Data Discovery

**Sample Data - Country Car Sales**

**Sample Data - Customer Response**

**Analytics**** means set of techniques, which give Structure to large amount of Information for actionable Insights**. Structure is given by Charts, Graphs, Aggregations, Groupings, Inferences, Combinations, Trends etc. and Insights by showing What happened, Why it happened, What can happen and What should be done for that.

Usually we encounter massive amount of data in real world, which in its raw form is simply not palatable for any analysis. We need to give Structure to them first and most importantly DISCOVER vital information, not only are they extremely useful by themselves, but also prepare us for more advanced Analytics. We would apply **Descriptive Analytics** as one of the means to **Discover** data in this section.

Please download the **Sample Data** and use the **Self-service Tool** to get vital clues from raw data. **Descriptive Analytics refers to Numerical and Graphical Techniques**. We would use **Summary Statistics** and **Query** as two Numerical Techniques under the Descriptive Analytics option.

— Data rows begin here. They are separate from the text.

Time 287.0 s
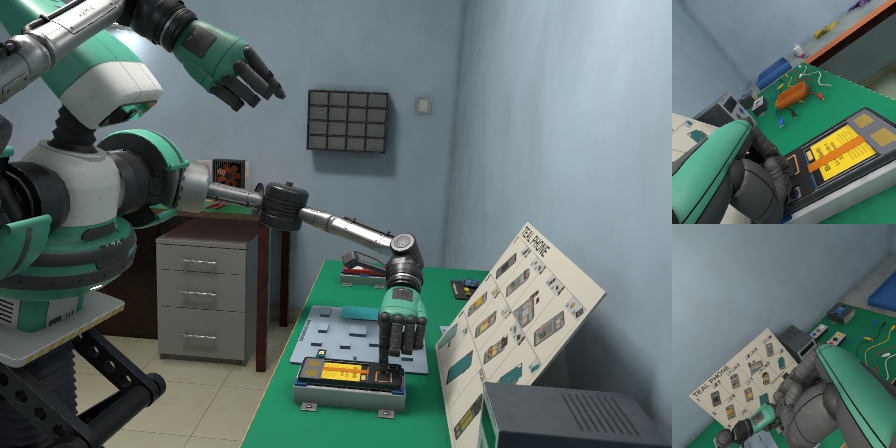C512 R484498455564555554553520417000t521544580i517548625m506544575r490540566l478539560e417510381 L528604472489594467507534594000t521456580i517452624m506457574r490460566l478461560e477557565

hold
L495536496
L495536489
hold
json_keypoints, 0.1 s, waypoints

Please use **Summary Statistics Option**, select any variable (Numerical) and Statistics of your choice (Mean, Median, Variance etc.). This would summarize huge amount of data, by means of handful of numerical measures.

Please use **Query Option**, to filter out subset of data based on certain conditions. Use the Drop Down menu to generate subset of data.

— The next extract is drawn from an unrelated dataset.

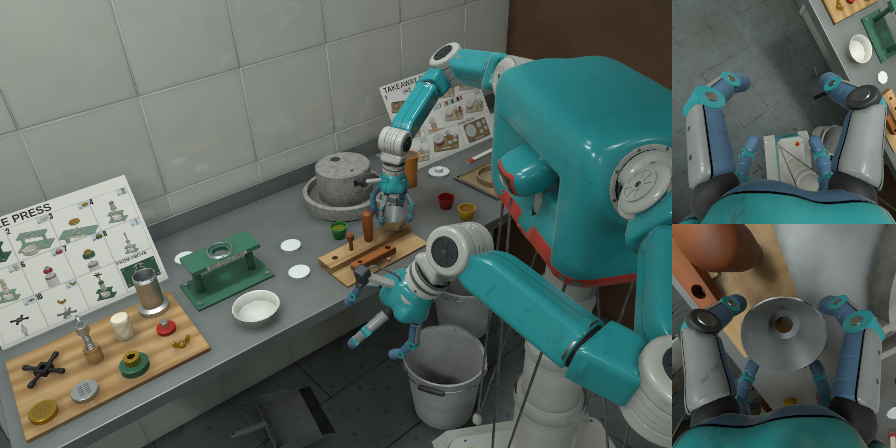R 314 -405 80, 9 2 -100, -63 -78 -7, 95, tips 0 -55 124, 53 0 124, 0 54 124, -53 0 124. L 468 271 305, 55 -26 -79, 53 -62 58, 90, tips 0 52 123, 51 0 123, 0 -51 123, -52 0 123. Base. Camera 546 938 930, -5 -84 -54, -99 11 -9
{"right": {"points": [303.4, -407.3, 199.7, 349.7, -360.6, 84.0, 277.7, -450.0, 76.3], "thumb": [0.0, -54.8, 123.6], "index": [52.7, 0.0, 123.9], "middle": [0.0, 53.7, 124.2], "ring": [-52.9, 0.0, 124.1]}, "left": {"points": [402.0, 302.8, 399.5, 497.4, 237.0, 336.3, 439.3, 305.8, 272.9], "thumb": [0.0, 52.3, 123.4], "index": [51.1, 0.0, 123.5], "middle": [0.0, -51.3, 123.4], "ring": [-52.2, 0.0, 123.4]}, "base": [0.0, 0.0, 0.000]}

The options can be read as a language -

* *

* *Select __Fields__ (Var1, Var2, ....) where __Field__ (Var3, Var4, ....) meets __Condition__ (>, <, =, .....) Value (Number or Category).

Hence we can query "Age, Income, Asset, House" where "Asset" > 10000

In fact it is indeed a language, and a de facto standard for query, called "**Structured Query Language (SQL)"**. If you have not heard of this term, better get familiarized with this, as it is one of the most important tool in Data Discovery.

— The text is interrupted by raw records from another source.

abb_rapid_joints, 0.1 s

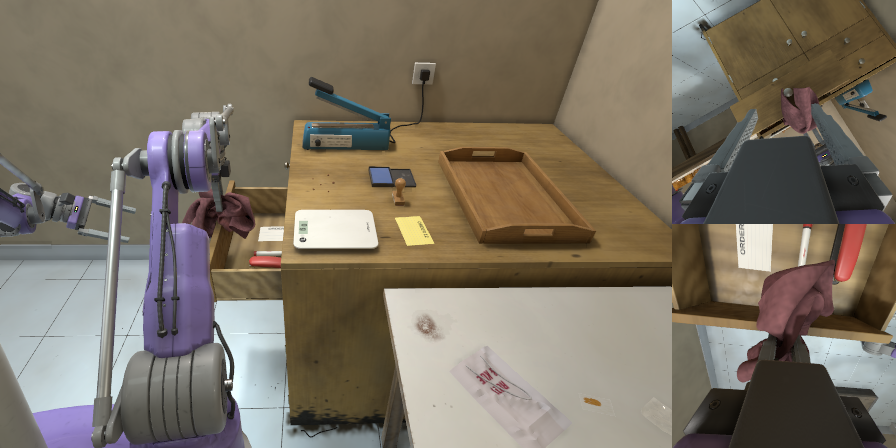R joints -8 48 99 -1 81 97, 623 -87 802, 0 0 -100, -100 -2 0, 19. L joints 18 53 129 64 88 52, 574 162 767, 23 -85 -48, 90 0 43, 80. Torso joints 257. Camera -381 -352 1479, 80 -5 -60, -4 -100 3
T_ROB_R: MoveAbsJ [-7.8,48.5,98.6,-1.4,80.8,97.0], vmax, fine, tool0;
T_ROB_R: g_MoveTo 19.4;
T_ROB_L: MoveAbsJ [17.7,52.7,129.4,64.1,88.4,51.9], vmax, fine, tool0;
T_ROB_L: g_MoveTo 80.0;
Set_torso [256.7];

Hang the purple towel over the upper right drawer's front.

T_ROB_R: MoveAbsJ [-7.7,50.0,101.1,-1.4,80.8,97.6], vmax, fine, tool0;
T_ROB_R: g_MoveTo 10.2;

We can use **Histogram, Pie Chart, Scatter Plot, Bubble Chart** etc. for **Graphical Analytics**. Histogram and Pie Chart are Univariate Plots, which are used for Continuous and Categorical data respectively. The Histogram and Pie Chart are shown for the sample data for Assets and Response in the following pictures.

Column, Scatter and Bubble Charts are Multivariate Graphical Techniques. Column Charts are used for a Numerical Measure for given Dimensions (Categories). The following Column Chart shows Average of Assets across different Response Groups. Scatter Chart shows the Income vs. Spending Pattern (or lack of pattern in this case). Please try these and other Data Discovery techniques on the other data set.